During her time with Touching the Tide, Ms Osborne said she had a “lightbulb moment”.

“I thought to myself ‘why are we not taking people out onto the beaches and showing them all the brilliant natural things that a Suffolk beach has?’ So we started doing just that and it was really worthwhile and enjoyable, and it was always really popular.

“As Touching the Tide was coming to an end I had to think what I was going to do next, at least in the short term, and I thought that here was something that could really work.

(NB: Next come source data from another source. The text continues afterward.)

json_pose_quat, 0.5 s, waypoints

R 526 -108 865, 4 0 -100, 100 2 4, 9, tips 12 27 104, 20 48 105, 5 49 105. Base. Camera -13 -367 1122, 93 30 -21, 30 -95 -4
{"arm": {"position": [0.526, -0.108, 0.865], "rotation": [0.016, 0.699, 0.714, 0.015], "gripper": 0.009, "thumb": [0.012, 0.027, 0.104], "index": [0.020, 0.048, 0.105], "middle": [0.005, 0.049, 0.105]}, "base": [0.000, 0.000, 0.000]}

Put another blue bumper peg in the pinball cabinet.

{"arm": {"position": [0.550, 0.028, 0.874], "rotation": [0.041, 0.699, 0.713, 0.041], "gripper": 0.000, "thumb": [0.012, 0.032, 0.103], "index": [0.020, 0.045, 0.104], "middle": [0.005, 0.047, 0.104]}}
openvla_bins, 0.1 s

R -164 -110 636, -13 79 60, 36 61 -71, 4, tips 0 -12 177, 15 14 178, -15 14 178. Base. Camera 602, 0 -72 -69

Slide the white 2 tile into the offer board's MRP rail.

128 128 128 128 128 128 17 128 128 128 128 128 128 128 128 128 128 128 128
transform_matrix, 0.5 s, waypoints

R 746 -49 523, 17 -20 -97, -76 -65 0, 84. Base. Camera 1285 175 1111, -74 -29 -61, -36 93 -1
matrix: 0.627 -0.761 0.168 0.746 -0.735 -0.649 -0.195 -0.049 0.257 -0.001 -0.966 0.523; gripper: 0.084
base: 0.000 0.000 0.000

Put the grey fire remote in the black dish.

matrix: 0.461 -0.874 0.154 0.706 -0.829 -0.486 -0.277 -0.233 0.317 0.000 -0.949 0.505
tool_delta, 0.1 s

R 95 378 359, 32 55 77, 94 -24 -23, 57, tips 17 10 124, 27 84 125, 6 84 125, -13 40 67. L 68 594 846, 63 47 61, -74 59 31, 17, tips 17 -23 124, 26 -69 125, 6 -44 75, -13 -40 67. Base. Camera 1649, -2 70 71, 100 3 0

“Beachcombing is so endlessly fascinating. After every high tide, a walk along a strandline will show you all sorts of things of interest, both man-made and natural. No-one starts a beachcomb knowing what they’ll find and no-one finishes a beachcomb disappointed. And no-one does it without wanting to do it all over again as soon as they can.

“Every beach treasure we find tells a story - whether it’s egg cases of creatures we never see, glass frosted by the waves, driftwood eaten by insatiable worms or sharks’ teeth and fossils that are millions of years old. Although we have a lot of shingle in Suffolk, this is a rare and fragile habitat that’s full of specially adapted plants and wildlife as well as the evidence of the lives of our sea creatures. Beachcombing helps people to appreciate that and treasure our beaches.”

About half of Beach Bonkers’ 2017 events are supported by three grants - from the Suffolk Secrets AONB fund, the Galloper Wind Farm Fund and an Enabling Communities grant from Felixstowe councillor Tracey Green.